You might not realize it from my blog, but my undergraduate work was not in economics, public policy or statistics. I did my undergraduate work in American History. I primarily studied the history of race and slavery in America. I did my undergraduate thesis on Coalition Politics and Civil Rights in Atlanta, Georgia.
Consequently, my early support for Barack Obama for President (which began precisely one minute after he walked off the convention stage in 2004) was derived from my deep seated belief that an African-American President could both unite the narrative of America with the narrative of Black America and provide incentives to African-Americans to embrace the American system as efficacious. Thus, the election of a Black president could at once affect white America's attitude toward the socioeconomic disadvantage of blacks and black America's attitude that they had no role to play in the American dream. In other words, that the election of a black President would mean that the bootstrapping American dream was finally approaching reality.
The libertarian argument to this would be that it should not take the election of a black President for blacks to finally embrace the American dream. This argument can be dismissed with a simple rhetorical question. Put yourself in the shoes of an inner-city impoverished black student in a southern city (where a majority of black Americans live). What possible reason do they have to believe that they can achieve according to their ability and work ethic. They are surrounded by parents whose parents lived in the same housing projects and went to the same shit schools. The only African-American elected officials were elected from majority black districts. What evidence is there to believe that the opposite is possible?
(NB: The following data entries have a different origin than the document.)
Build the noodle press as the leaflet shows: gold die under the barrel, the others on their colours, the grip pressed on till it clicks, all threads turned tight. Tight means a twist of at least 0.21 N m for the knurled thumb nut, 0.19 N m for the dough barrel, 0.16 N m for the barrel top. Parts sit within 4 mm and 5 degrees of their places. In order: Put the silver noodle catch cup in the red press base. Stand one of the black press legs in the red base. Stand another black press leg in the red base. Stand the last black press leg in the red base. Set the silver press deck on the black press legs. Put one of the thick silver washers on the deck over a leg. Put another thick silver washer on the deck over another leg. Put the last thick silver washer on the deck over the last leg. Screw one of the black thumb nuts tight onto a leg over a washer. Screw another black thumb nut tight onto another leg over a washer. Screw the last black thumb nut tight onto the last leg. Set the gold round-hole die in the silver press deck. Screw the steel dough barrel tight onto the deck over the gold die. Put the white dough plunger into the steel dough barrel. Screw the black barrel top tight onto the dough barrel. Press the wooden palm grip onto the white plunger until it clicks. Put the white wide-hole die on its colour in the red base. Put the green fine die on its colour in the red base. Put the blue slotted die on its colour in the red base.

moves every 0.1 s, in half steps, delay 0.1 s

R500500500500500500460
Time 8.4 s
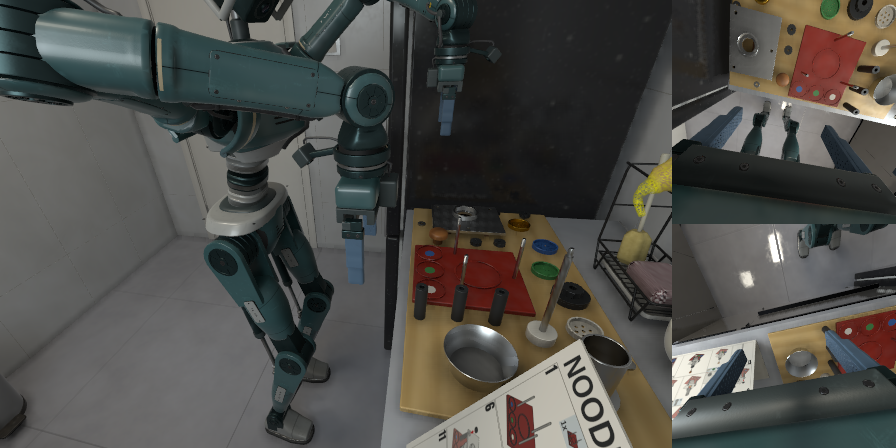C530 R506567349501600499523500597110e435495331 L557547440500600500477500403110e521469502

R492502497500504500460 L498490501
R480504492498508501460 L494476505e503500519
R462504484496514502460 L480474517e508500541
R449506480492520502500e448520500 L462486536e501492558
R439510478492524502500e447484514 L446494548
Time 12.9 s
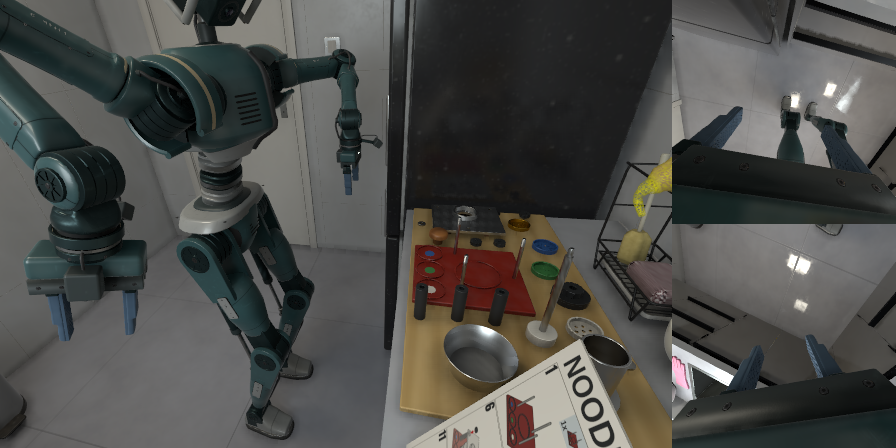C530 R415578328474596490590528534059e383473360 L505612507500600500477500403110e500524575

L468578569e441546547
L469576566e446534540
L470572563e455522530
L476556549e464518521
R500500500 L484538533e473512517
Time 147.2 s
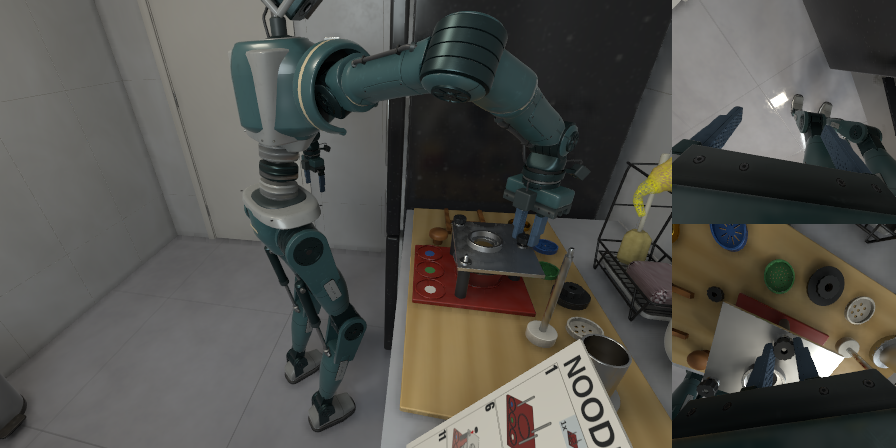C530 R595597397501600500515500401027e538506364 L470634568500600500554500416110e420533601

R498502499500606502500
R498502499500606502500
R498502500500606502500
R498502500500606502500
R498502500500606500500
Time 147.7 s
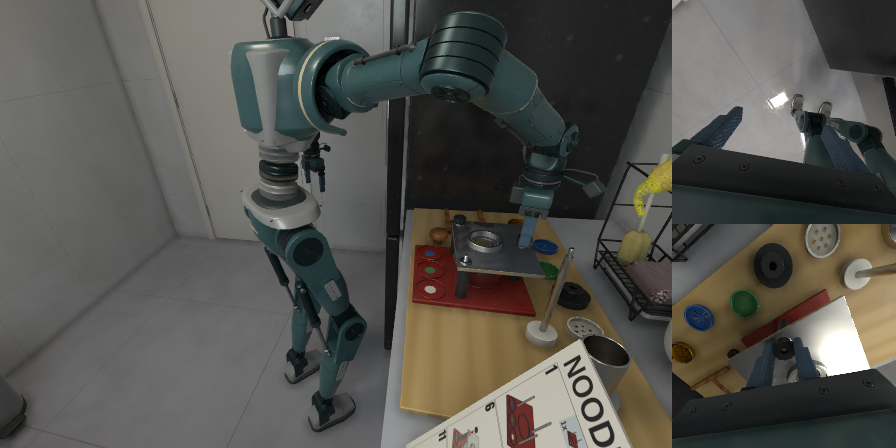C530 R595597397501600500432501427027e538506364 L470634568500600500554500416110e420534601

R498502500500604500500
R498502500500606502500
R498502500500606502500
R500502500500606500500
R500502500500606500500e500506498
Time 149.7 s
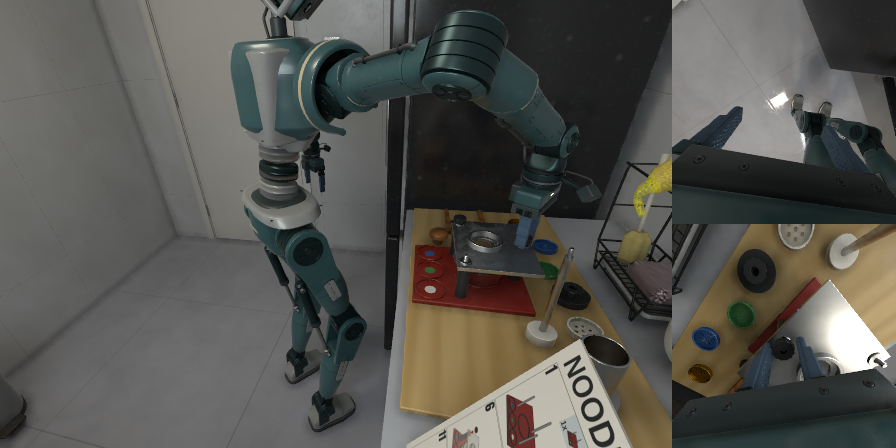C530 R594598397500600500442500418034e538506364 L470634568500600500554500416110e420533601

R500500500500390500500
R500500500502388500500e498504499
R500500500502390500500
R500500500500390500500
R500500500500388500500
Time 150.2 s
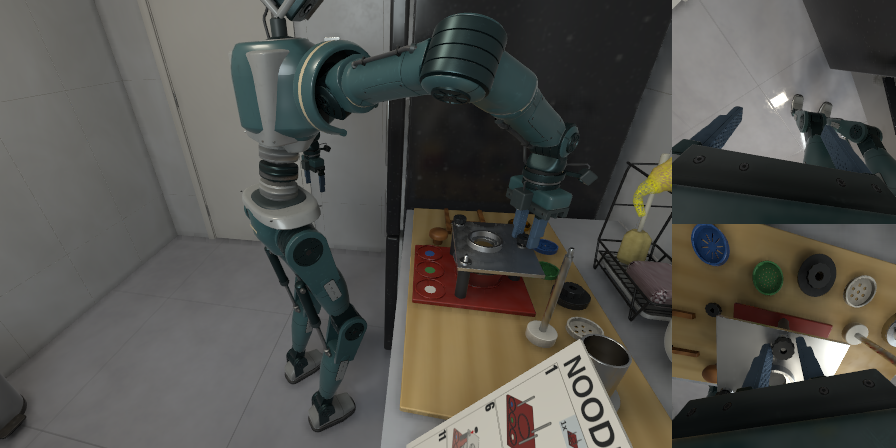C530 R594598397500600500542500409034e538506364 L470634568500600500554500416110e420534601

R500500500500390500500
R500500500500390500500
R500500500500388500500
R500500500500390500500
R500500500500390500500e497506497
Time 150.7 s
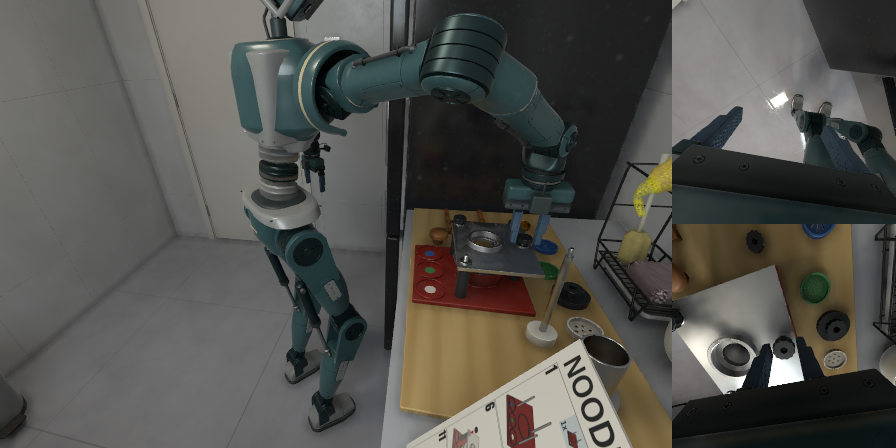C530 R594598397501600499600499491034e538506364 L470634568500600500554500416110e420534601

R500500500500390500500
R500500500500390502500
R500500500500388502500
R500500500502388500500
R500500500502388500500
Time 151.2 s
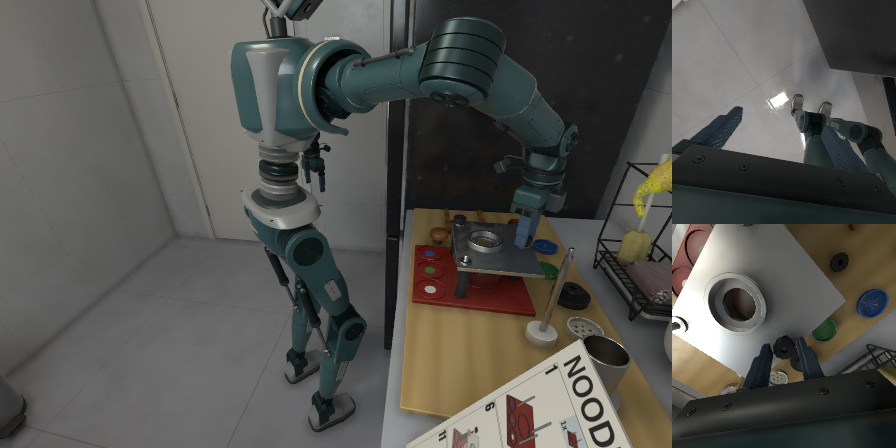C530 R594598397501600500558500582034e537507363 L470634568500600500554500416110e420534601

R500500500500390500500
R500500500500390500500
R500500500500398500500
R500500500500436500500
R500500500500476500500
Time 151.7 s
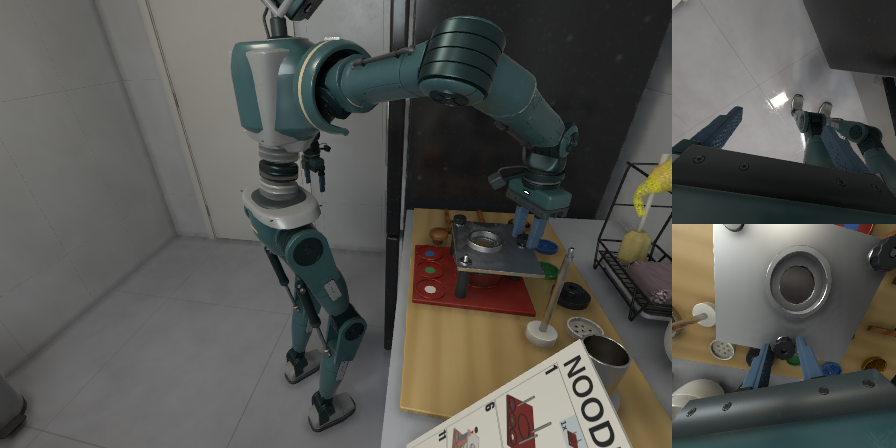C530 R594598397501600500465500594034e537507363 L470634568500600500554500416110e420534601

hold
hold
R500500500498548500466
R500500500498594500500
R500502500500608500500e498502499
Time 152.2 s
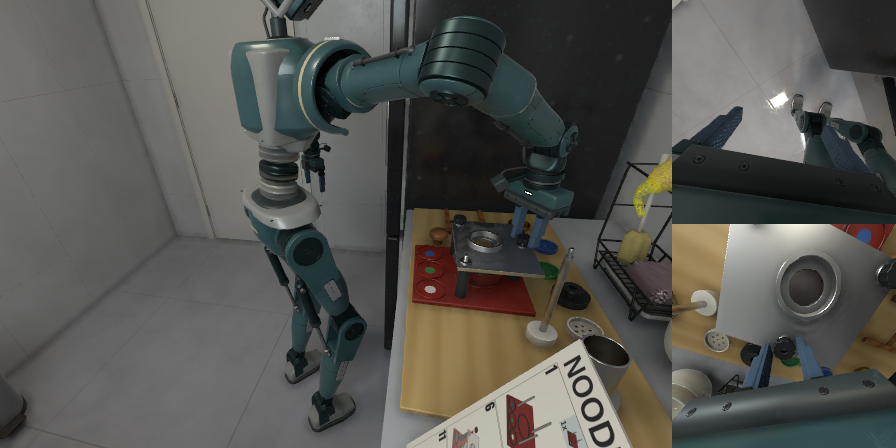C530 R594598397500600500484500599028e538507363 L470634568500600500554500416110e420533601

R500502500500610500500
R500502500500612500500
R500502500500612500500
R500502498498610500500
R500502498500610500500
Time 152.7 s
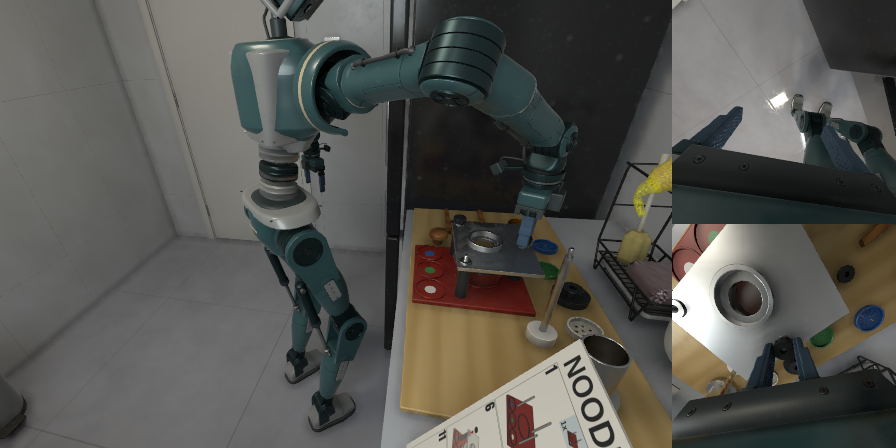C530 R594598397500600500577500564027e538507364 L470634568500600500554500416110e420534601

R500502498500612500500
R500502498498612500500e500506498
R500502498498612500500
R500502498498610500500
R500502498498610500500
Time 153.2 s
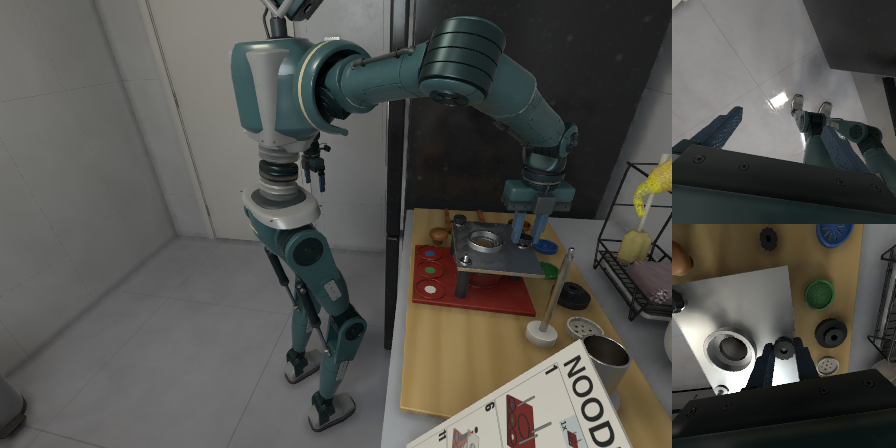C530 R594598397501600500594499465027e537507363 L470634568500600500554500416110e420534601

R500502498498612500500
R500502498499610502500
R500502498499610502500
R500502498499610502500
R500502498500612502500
Wouldn't it be a beautiful thing if the narratives of black America and white America finally converged. Wouldn't it be wonderful if we finally became the nation that won the Cold War and World War II and oppressed an entire race of people in the forms of slavery and segregation. We are the nation of John Coltrane and Johnny Cash. We are the nation of Martin Luther King Jr. and Ronald Reagan; of Jay-Z and Garth Brooks; of Michael Jordan and Johnny Unitas; of inner-city slums and white picket fences; of The Wire and 24. This is the true definition of America.
We have always been capable of awesome accomplishments and nasty ugliness. We are the nation that won the Civil War, put a man on the moon, stormed the beach at Normandy, and outlasted the soviets. Now, we are the nation that elected Barack Obama. Hopefully he will live up to his promise, but his election is cause to reflect on our story.
We live in a great country - be proud of it.